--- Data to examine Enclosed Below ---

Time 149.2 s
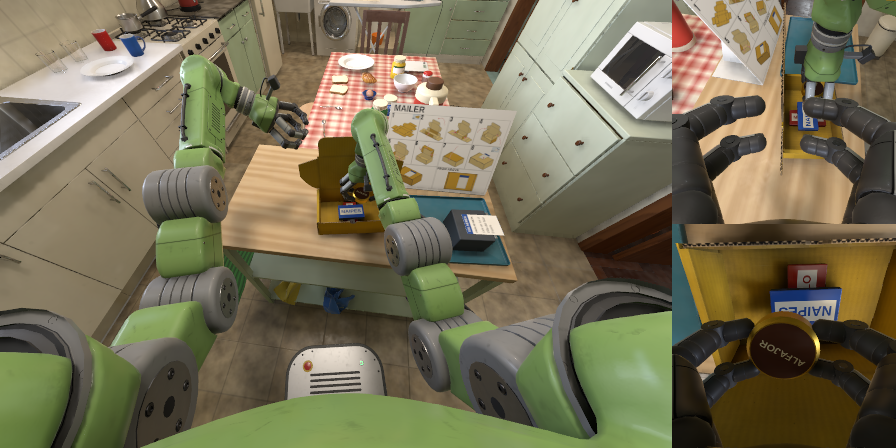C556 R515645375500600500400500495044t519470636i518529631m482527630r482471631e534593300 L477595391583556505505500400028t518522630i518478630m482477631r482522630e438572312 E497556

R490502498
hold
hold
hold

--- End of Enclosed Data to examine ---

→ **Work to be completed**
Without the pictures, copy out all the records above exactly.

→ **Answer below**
Time 149.2 s
C556 R515645375500600500400500495044t519470636i518529631m482527630r482471631e534593300 L477595391583556505505500400028t518522630i518478630m482477631r482522630e438572312 E497556

R490502498
hold
hold
hold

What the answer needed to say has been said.